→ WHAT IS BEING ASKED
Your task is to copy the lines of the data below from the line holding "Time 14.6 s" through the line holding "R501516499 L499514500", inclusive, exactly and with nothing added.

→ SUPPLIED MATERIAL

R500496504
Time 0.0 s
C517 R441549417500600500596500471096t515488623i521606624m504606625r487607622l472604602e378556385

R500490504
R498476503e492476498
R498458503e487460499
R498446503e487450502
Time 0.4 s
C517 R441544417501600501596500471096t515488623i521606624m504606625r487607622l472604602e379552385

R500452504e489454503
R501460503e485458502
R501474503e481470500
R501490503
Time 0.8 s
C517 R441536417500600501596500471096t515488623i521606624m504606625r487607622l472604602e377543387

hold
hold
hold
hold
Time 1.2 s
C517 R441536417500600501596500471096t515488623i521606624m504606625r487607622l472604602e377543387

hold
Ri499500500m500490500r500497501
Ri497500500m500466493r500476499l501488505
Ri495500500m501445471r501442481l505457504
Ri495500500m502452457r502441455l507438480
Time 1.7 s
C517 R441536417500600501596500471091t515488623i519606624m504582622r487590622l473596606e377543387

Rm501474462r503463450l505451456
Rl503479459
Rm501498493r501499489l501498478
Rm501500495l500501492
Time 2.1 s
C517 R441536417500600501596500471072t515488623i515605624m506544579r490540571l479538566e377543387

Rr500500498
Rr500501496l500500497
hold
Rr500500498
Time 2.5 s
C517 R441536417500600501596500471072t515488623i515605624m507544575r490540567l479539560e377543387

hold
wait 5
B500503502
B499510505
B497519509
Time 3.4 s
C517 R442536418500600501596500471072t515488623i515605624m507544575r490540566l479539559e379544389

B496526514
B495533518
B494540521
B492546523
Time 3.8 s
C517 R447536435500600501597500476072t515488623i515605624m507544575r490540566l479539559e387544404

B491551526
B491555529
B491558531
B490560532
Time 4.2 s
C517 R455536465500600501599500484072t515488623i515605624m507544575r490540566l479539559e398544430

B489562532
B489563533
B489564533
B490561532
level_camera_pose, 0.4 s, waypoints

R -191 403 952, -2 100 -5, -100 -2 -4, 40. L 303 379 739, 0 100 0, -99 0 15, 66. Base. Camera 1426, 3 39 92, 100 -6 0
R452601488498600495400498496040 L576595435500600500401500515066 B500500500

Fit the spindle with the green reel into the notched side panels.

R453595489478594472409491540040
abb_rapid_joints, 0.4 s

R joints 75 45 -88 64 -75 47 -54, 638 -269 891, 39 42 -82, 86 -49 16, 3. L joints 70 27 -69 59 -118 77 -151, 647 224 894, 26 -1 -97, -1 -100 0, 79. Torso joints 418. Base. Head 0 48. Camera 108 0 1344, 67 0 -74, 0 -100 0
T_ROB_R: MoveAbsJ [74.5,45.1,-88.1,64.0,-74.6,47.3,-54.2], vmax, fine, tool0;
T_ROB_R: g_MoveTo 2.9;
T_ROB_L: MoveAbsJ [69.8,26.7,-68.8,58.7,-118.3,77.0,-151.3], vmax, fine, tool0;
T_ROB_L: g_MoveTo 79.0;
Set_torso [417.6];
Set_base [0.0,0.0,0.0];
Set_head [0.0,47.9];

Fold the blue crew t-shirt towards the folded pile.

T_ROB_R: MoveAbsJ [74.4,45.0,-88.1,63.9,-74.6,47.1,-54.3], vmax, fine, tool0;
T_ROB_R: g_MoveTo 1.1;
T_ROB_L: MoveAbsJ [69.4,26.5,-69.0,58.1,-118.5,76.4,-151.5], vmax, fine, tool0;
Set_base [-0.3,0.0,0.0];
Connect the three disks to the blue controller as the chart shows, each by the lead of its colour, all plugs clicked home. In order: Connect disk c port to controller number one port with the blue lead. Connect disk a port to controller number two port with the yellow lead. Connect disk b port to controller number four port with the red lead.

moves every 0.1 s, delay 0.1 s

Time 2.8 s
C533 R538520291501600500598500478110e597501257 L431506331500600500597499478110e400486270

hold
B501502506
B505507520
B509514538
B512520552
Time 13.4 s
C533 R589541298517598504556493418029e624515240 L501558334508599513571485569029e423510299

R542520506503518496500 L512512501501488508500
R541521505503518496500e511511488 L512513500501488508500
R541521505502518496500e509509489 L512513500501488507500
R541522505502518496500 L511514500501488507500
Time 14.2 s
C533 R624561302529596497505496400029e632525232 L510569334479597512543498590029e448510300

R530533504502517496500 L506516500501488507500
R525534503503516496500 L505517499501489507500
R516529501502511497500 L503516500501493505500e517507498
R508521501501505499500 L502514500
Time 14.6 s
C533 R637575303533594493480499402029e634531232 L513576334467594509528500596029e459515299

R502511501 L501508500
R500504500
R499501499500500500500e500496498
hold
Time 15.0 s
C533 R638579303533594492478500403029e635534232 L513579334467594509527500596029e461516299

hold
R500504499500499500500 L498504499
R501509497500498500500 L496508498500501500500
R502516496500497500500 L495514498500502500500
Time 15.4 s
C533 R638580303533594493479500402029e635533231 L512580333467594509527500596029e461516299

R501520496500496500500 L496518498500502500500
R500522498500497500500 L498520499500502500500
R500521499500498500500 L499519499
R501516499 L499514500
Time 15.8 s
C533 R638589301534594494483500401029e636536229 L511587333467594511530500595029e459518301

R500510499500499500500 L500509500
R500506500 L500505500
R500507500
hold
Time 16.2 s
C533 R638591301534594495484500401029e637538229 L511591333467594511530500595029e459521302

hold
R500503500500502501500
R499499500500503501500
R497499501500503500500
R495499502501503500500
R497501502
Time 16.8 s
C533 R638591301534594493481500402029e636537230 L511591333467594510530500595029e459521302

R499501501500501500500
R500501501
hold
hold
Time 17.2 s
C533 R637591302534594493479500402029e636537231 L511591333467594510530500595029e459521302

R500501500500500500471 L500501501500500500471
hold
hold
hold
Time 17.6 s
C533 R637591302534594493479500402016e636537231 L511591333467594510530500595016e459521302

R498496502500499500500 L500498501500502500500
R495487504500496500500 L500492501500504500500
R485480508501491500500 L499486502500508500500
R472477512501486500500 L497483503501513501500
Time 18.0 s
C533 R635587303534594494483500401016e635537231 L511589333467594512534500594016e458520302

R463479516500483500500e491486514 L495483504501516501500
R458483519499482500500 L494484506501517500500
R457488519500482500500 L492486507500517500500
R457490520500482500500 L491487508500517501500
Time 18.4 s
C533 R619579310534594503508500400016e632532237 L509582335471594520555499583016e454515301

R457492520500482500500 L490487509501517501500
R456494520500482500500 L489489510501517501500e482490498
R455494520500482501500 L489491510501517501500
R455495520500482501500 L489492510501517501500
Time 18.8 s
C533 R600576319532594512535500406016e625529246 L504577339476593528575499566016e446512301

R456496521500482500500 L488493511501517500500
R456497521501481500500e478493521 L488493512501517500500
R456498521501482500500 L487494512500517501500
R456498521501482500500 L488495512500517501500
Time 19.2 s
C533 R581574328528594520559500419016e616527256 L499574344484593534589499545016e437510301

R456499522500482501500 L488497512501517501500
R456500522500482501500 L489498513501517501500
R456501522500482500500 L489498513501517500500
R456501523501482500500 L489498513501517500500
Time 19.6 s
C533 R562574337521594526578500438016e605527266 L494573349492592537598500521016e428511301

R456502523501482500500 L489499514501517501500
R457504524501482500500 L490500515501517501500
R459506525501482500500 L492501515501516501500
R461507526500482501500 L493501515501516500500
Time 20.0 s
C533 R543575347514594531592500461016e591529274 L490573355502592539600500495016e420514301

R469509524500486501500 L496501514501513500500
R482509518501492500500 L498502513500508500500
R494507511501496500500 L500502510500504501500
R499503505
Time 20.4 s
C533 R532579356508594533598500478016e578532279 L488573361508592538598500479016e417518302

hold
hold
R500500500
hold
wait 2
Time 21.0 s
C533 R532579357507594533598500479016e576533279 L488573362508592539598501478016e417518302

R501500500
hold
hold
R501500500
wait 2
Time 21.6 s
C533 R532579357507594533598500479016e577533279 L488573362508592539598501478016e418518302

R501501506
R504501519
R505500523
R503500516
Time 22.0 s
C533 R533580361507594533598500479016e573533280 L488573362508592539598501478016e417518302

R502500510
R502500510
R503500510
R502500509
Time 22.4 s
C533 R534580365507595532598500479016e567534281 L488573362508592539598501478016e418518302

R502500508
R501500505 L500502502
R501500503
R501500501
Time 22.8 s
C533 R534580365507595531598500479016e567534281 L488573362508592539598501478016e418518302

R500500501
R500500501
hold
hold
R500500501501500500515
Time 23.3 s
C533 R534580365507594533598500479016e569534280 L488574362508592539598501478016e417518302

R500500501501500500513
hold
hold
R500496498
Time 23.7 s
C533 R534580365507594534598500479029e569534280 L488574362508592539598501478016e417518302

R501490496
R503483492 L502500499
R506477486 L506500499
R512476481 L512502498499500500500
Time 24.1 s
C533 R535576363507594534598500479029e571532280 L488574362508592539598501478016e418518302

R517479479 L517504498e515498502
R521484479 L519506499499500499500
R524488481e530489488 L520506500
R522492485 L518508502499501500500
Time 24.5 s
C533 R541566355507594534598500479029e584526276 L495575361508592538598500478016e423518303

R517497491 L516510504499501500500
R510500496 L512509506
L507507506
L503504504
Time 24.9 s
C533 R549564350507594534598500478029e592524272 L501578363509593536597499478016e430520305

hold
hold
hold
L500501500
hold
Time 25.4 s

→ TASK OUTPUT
Time 14.6 s
C533 R637575303533594493480499402029e634531232 L513576334467594509528500596029e459515299

R502511501 L501508500
R500504500
R499501499500500500500e500496498
hold
Time 15.0 s
C533 R638579303533594492478500403029e635534232 L513579334467594509527500596029e461516299

hold
R500504499500499500500 L498504499
R501509497500498500500 L496508498500501500500
R502516496500497500500 L495514498500502500500
Time 15.4 s
C533 R638580303533594493479500402029e635533231 L512580333467594509527500596029e461516299

R501520496500496500500 L496518498500502500500
R500522498500497500500 L498520499500502500500
R500521499500498500500 L499519499
R501516499 L499514500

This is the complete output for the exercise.